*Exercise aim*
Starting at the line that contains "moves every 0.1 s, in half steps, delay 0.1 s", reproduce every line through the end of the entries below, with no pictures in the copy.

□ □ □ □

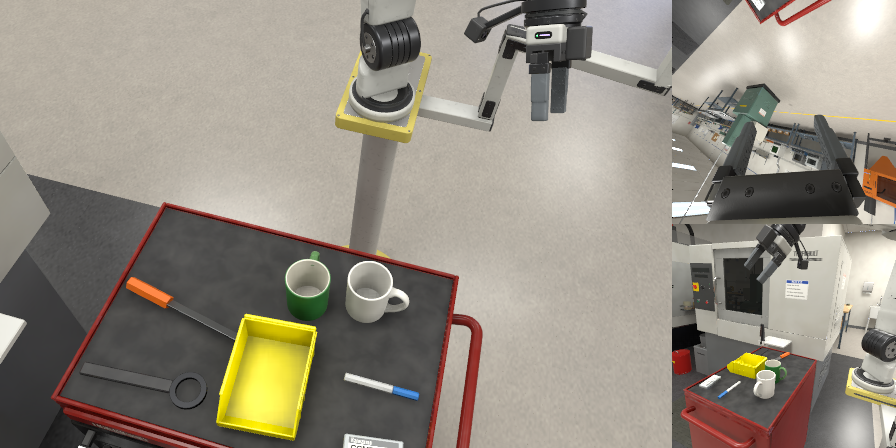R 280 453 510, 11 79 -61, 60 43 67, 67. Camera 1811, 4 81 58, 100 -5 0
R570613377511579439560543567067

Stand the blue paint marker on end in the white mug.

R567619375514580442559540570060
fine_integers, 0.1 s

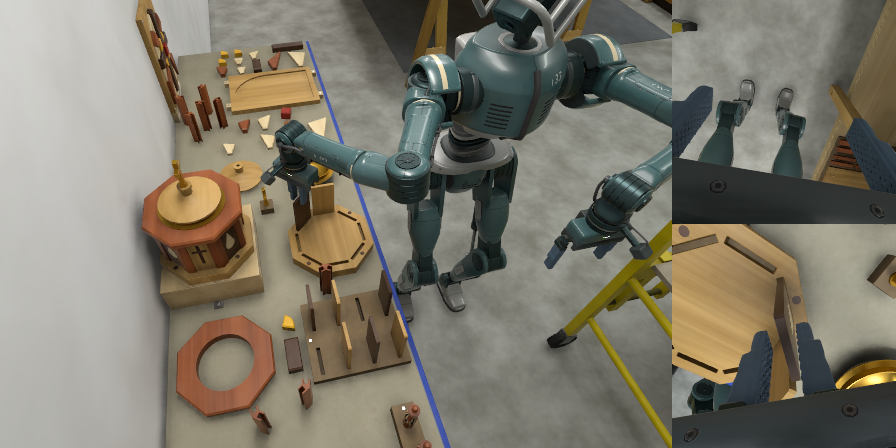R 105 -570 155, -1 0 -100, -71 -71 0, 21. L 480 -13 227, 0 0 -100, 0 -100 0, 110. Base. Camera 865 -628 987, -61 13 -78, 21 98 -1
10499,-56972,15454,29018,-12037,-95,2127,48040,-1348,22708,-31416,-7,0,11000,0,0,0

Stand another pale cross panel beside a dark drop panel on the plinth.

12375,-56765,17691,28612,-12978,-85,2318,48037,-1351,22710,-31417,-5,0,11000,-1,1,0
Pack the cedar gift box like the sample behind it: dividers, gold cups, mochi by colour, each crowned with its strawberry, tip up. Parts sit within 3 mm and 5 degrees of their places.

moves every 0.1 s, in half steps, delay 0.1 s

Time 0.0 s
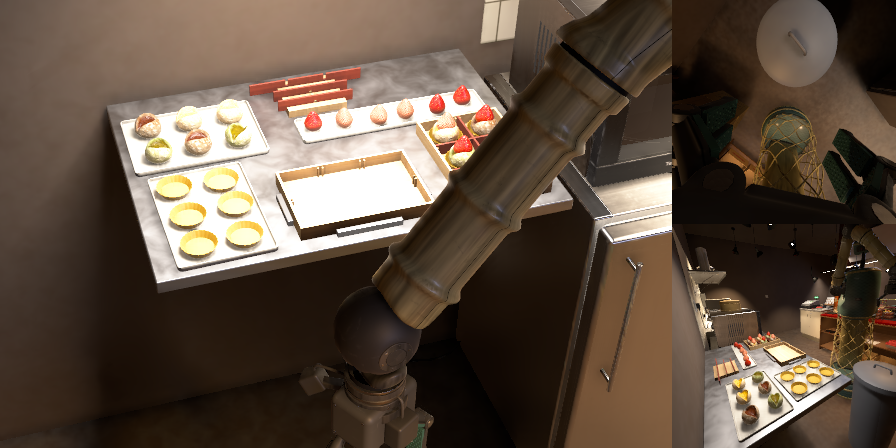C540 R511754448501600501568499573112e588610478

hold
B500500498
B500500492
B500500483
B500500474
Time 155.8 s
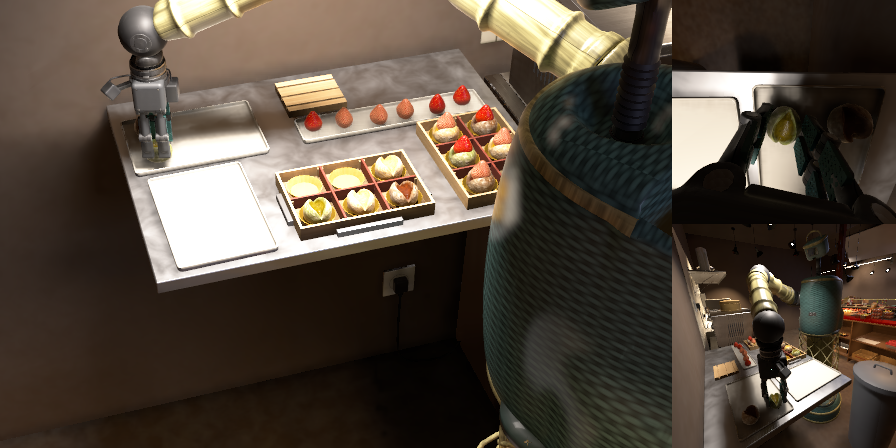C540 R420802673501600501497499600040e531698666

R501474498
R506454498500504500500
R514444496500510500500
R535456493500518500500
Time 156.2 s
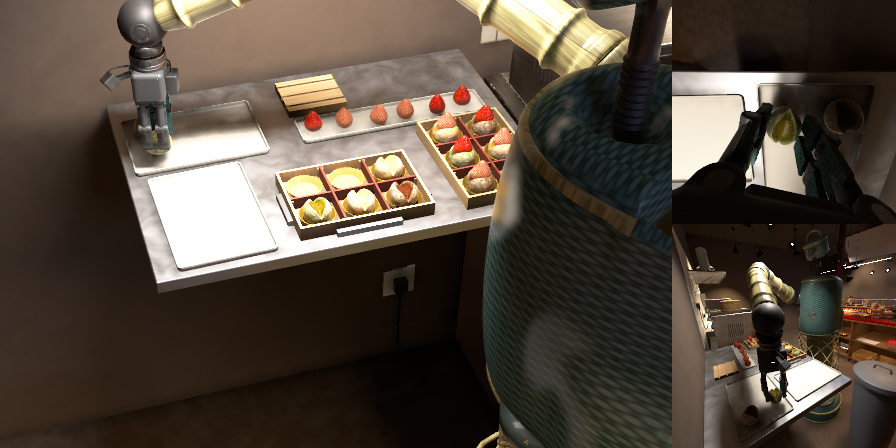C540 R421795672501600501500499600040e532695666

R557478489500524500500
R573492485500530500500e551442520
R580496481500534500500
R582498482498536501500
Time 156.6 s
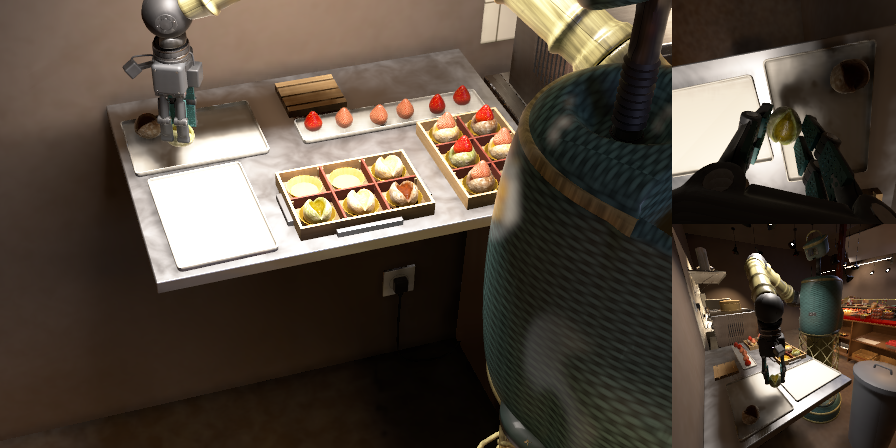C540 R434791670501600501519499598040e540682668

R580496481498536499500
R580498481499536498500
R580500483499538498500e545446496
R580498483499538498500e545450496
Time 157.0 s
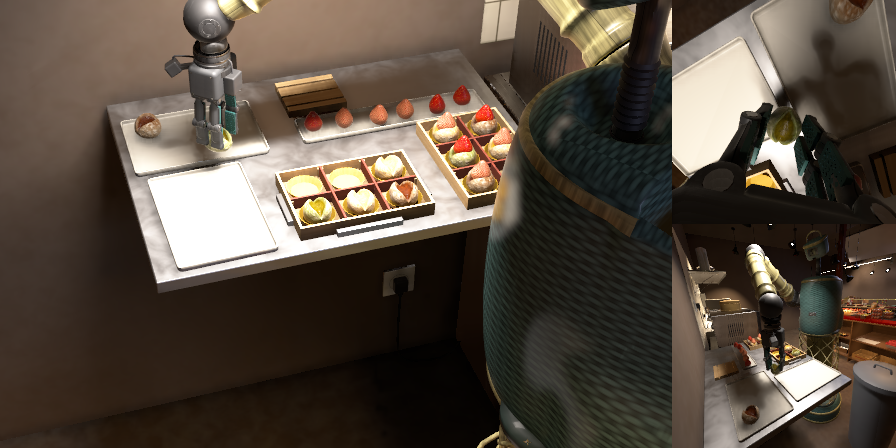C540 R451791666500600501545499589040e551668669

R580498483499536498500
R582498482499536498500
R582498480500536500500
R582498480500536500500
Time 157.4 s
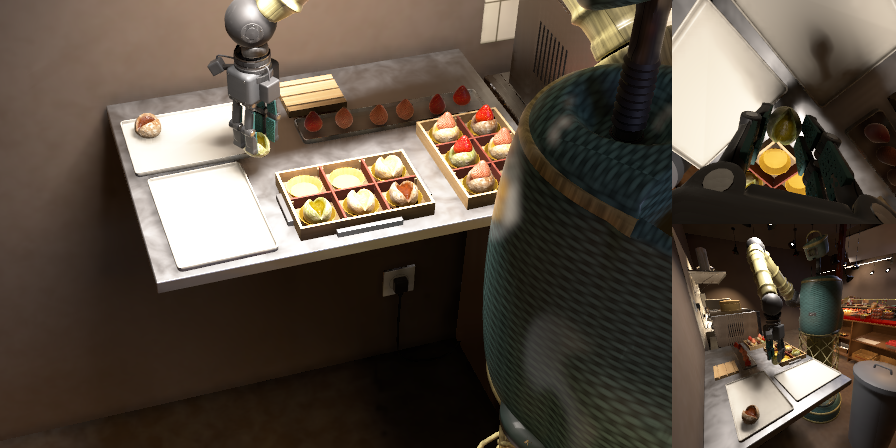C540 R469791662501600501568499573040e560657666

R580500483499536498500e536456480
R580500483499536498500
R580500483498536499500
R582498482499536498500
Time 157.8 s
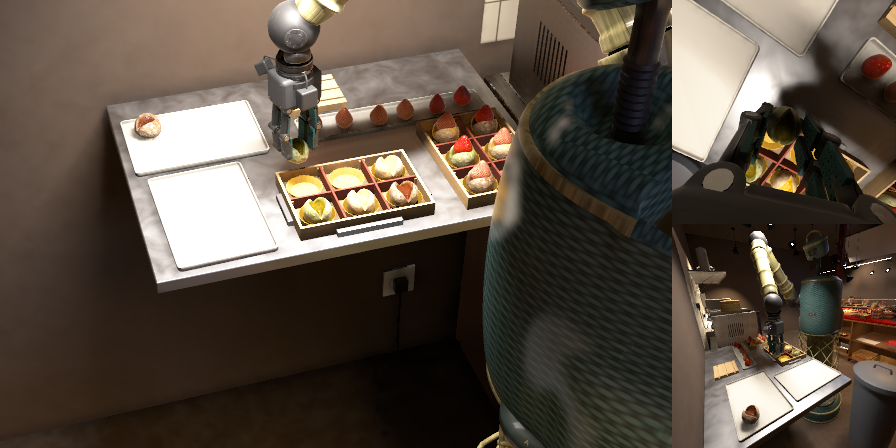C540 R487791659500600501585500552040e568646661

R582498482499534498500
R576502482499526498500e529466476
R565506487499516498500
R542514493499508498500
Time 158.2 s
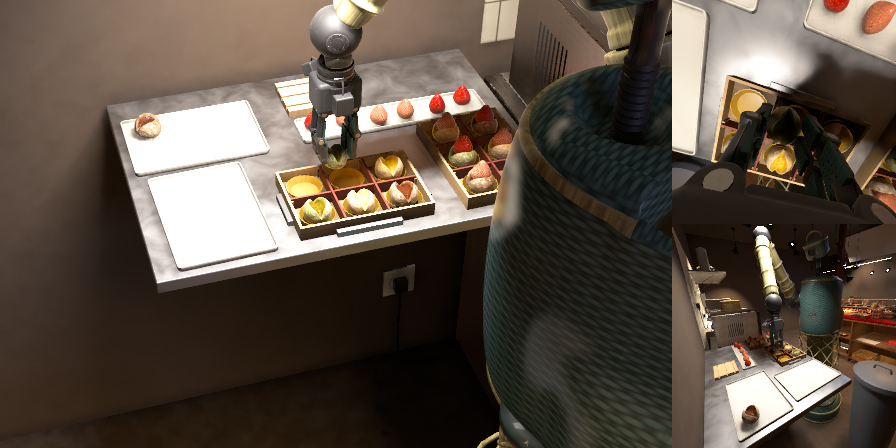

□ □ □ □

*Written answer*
moves every 0.1 s, in half steps, delay 0.1 s

Time 0.0 s
C540 R511754448501600501568499573112e588610478

hold
B500500498
B500500492
B500500483
B500500474
Time 155.8 s
C540 R420802673501600501497499600040e531698666

R501474498
R506454498500504500500
R514444496500510500500
R535456493500518500500
Time 156.2 s
C540 R421795672501600501500499600040e532695666

R557478489500524500500
R573492485500530500500e551442520
R580496481500534500500
R582498482498536501500
Time 156.6 s
C540 R434791670501600501519499598040e540682668

R580496481498536499500
R580498481499536498500
R580500483499538498500e545446496
R580498483499538498500e545450496
Time 157.0 s
C540 R451791666500600501545499589040e551668669

R580498483499536498500
R582498482499536498500
R582498480500536500500
R582498480500536500500
Time 157.4 s
C540 R469791662501600501568499573040e560657666

R580500483499536498500e536456480
R580500483499536498500
R580500483498536499500
R582498482499536498500
Time 157.8 s
C540 R487791659500600501585500552040e568646661

R582498482499534498500
R576502482499526498500e529466476
R565506487499516498500
R542514493499508498500
Time 158.2 s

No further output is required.